La calma duró poco. Solo un minuto después, a las 18:51, un segundo microsismo —aún más imperceptible— se sumó a la secuencia, aunque los detalles técnicos de este evento no fueron divulgados con la misma precisión. Lo que sí quedó claro fue que la tierra bajo la ciudad no había terminado de moverse.

Fue casi dos horas más tarde, a las 20:50, cuando un tercer temblor, esta vez de magnitud 2.2, sacudió la alcaldía Benito Juárez. Con un epicentro a solo un kilómetro de profundidad, este sismo fue el más intenso de la serie, aunque su fuerza siguió siendo mínima. Los residentes de la zona, acostumbrados a estos fenómenos, apenas lo notaron, y las autoridades confirmaron que no hubo afectaciones en infraestructura ni emergencias reportadas.

Estos microsismos, aunque frecuentes en la capital, suelen pasar desapercibidos para la mayoría de la población. Sin embargo, su registro constante sirve como recordatorio de que la Ciudad de México se asienta sobre un terreno complejo, donde las fallas geológicas locales y la antigua cuenca lacustre interactúan para generar estos movimientos de baja intensidad. Expertos en sismología han señalado en repetidas ocasiones que, aunque no representan un riesgo mayor, su estudio es crucial para entender mejor el comportamiento del subsuelo y mejorar los sistemas de alerta temprana.

Hasta el momento, las autoridades locales mantienen un monitoreo constante, pero sin activar protocolos de emergencia.
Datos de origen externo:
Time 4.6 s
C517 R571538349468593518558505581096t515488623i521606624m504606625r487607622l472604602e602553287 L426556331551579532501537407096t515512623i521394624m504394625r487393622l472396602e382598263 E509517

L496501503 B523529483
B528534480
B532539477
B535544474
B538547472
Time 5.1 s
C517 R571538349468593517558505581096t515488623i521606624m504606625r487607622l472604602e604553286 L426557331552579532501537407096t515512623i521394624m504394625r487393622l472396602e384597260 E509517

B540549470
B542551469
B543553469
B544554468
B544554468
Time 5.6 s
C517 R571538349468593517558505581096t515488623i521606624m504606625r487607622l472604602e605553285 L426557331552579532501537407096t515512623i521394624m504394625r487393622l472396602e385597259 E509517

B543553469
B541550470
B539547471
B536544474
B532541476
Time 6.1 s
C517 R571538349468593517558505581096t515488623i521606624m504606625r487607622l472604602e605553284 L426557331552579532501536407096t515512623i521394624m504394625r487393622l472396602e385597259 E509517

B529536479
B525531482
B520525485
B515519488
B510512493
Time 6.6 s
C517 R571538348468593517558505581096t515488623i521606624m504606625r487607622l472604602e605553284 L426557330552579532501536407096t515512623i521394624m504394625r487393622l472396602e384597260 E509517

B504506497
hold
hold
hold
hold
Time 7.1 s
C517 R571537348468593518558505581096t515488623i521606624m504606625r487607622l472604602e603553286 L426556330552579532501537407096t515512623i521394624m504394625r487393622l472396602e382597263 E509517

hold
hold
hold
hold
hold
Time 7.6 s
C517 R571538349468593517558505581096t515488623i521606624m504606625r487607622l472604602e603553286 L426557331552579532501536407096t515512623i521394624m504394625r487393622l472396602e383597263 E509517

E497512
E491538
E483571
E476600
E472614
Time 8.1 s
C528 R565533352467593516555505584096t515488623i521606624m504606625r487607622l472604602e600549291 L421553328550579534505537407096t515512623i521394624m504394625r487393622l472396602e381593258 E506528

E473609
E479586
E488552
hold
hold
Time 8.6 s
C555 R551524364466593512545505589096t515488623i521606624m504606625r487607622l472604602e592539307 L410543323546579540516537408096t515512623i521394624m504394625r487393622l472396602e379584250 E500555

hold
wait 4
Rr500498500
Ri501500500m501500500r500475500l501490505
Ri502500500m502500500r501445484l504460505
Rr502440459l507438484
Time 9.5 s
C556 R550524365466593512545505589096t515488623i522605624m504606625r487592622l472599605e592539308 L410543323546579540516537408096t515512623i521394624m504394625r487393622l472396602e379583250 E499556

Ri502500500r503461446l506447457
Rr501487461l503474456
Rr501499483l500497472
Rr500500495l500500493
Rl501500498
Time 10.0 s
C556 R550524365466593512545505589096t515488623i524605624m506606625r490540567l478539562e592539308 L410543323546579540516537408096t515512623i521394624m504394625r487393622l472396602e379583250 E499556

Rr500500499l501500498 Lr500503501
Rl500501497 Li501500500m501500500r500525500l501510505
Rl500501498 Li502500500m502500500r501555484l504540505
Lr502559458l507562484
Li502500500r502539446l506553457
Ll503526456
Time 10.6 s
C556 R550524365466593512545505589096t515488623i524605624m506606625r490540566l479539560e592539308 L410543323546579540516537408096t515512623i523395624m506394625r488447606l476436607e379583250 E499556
La población, por su parte, sigue con su rutina, aunque no deja de preguntarse cuándo será el próximo «susto» que les recuerde que viven en una de las zonas sísmicas más activas del mundo. Mientras tanto, los sismógrafos continúan registrando cada pequeño estremecimiento, como un susurro de la tierra que, por ahora, no ha querido alzar la voz.